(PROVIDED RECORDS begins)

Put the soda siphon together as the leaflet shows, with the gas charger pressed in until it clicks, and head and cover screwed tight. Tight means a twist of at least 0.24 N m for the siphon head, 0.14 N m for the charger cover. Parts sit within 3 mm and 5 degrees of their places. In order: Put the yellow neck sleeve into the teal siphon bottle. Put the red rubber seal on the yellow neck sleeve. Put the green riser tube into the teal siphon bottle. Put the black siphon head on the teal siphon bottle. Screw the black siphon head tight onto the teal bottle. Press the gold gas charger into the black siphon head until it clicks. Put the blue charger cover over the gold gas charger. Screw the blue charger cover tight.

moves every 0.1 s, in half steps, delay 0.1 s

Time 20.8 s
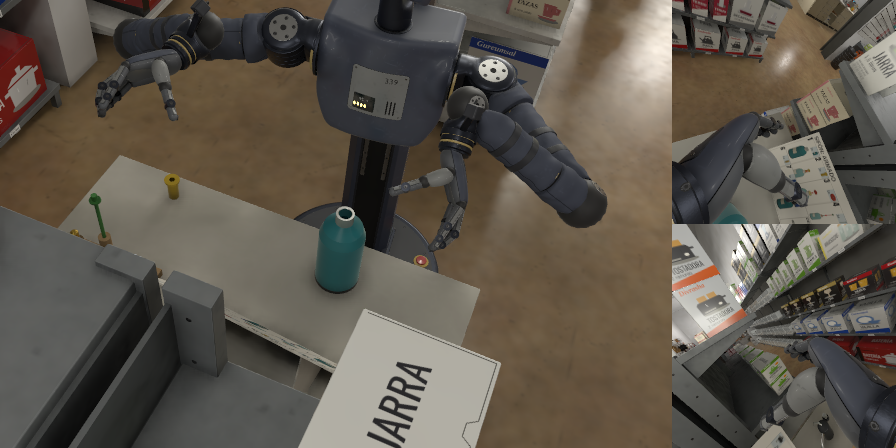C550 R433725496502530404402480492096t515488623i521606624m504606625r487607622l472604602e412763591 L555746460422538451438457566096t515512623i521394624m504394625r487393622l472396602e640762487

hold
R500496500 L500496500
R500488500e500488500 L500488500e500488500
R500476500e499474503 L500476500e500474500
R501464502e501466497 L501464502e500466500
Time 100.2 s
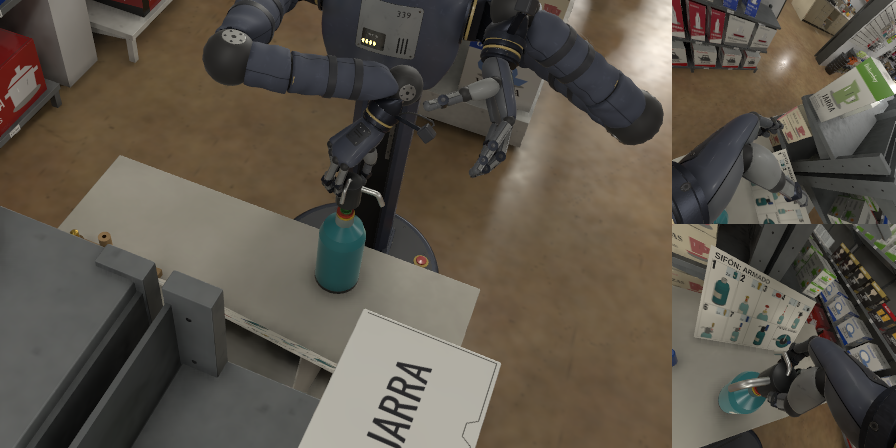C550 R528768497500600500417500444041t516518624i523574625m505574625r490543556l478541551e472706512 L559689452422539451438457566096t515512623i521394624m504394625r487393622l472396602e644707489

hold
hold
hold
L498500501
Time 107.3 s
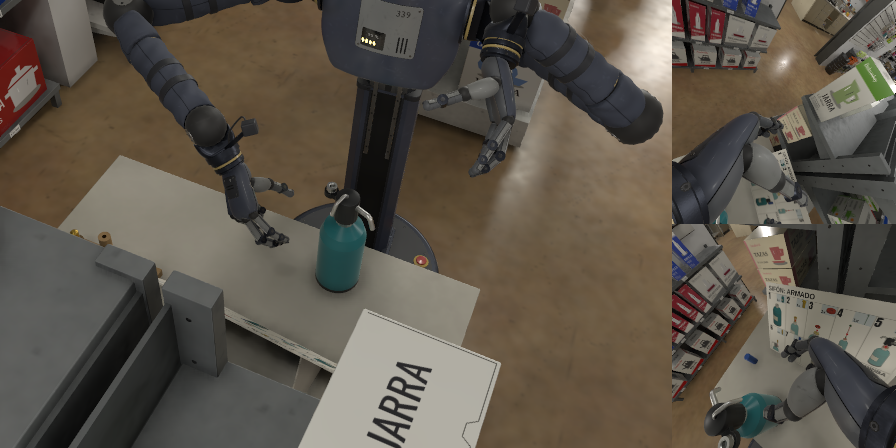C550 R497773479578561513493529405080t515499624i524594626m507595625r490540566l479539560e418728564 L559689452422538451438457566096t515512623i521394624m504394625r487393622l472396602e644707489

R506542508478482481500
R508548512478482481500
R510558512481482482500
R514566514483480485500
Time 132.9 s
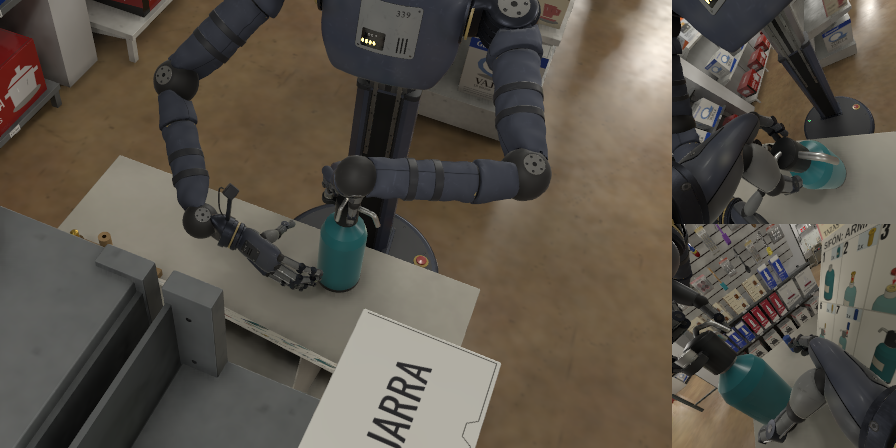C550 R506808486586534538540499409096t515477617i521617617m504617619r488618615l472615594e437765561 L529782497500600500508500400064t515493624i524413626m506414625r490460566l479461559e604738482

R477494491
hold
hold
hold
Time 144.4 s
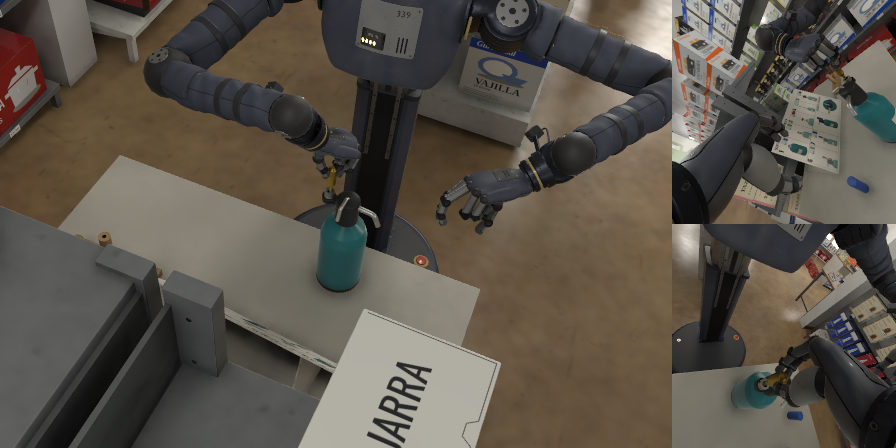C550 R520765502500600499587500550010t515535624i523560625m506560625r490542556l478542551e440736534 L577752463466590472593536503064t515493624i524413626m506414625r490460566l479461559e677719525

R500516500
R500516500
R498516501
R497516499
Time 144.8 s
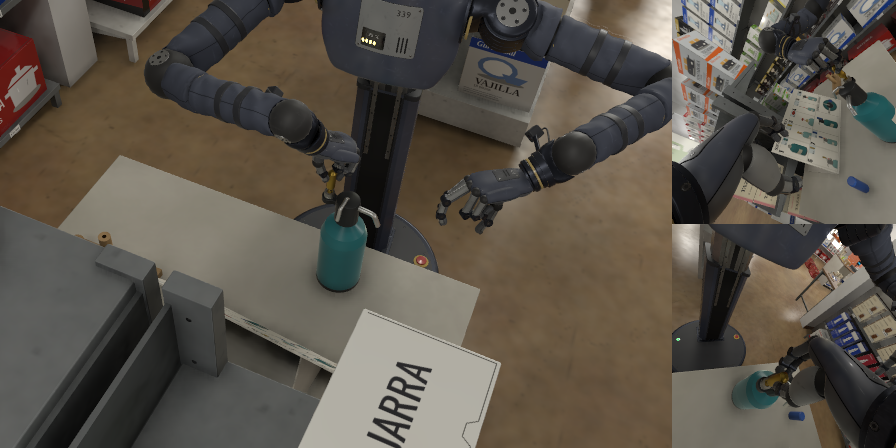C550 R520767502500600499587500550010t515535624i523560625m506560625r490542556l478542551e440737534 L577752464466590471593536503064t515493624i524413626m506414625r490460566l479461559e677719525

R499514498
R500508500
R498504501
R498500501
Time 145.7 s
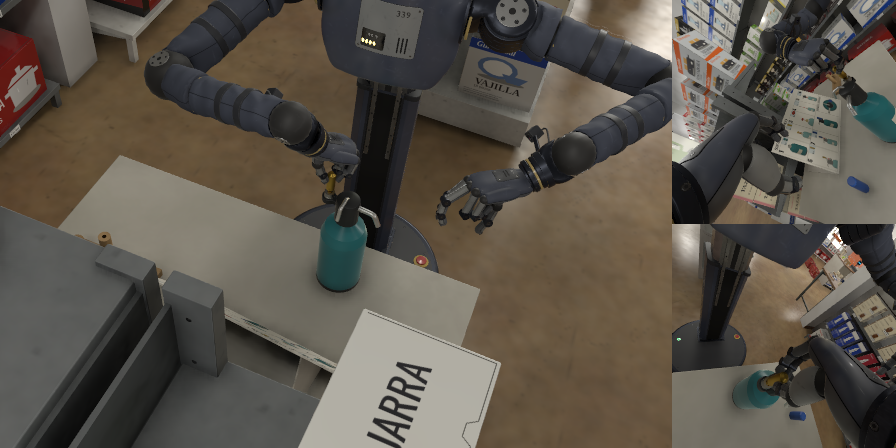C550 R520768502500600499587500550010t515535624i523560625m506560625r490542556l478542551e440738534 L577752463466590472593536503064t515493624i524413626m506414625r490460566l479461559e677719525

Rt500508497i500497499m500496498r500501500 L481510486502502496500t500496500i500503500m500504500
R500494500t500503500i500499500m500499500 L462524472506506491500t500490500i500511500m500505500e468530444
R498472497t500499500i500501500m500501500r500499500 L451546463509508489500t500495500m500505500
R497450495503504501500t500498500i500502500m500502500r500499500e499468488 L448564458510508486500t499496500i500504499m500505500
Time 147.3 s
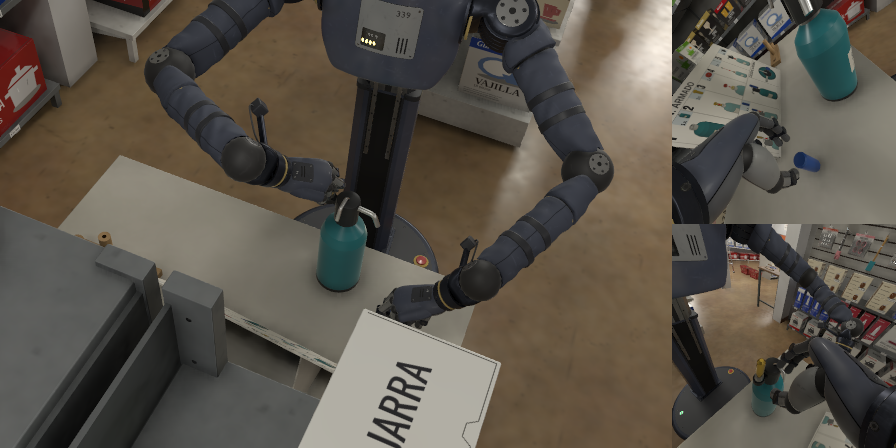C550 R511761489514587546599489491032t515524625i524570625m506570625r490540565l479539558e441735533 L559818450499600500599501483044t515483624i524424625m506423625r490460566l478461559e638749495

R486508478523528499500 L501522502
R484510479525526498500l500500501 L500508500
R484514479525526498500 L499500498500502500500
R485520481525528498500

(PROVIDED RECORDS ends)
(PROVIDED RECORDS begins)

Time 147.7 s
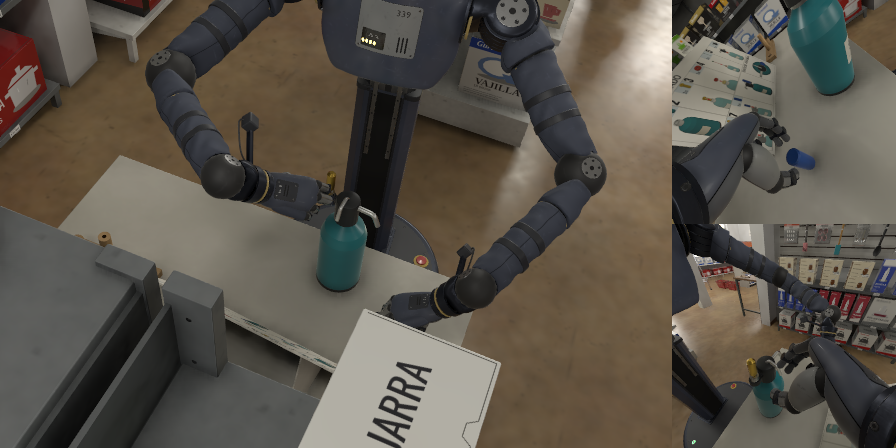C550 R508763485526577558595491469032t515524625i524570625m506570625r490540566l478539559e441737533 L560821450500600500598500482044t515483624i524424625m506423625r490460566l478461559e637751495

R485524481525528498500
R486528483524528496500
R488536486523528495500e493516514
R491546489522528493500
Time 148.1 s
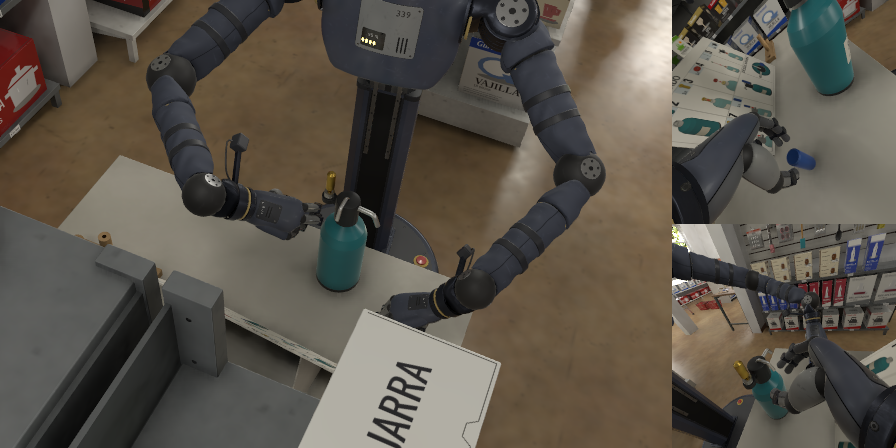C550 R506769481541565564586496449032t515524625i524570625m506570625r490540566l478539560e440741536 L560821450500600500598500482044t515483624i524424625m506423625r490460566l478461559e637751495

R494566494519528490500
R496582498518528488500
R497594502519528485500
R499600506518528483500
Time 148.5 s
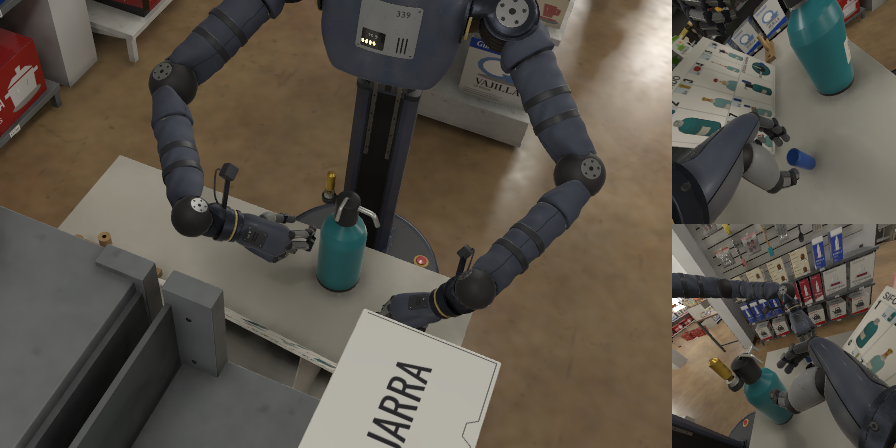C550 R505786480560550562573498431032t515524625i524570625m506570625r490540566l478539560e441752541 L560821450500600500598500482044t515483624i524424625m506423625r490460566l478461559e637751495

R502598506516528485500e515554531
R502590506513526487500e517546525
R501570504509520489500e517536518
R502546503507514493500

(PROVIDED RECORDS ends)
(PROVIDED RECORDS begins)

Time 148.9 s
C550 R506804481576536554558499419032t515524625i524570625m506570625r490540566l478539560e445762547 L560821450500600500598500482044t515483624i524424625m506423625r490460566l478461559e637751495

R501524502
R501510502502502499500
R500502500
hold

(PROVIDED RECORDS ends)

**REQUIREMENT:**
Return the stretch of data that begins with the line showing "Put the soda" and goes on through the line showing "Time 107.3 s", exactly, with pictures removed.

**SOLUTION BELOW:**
Put the soda siphon together as the leaflet shows, with the gas charger pressed in until it clicks, and head and cover screwed tight. Tight means a twist of at least 0.24 N m for the siphon head, 0.14 N m for the charger cover. Parts sit within 3 mm and 5 degrees of their places. In order: Put the yellow neck sleeve into the teal siphon bottle. Put the red rubber seal on the yellow neck sleeve. Put the green riser tube into the teal siphon bottle. Put the black siphon head on the teal siphon bottle. Screw the black siphon head tight onto the teal bottle. Press the gold gas charger into the black siphon head until it clicks. Put the blue charger cover over the gold gas charger. Screw the blue charger cover tight.

moves every 0.1 s, in half steps, delay 0.1 s

Time 20.8 s
C550 R433725496502530404402480492096t515488623i521606624m504606625r487607622l472604602e412763591 L555746460422538451438457566096t515512623i521394624m504394625r487393622l472396602e640762487

hold
R500496500 L500496500
R500488500e500488500 L500488500e500488500
R500476500e499474503 L500476500e500474500
R501464502e501466497 L501464502e500466500
Time 100.2 s
C550 R528768497500600500417500444041t516518624i523574625m505574625r490543556l478541551e472706512 L559689452422539451438457566096t515512623i521394624m504394625r487393622l472396602e644707489

hold
hold
hold
L498500501
Time 107.3 s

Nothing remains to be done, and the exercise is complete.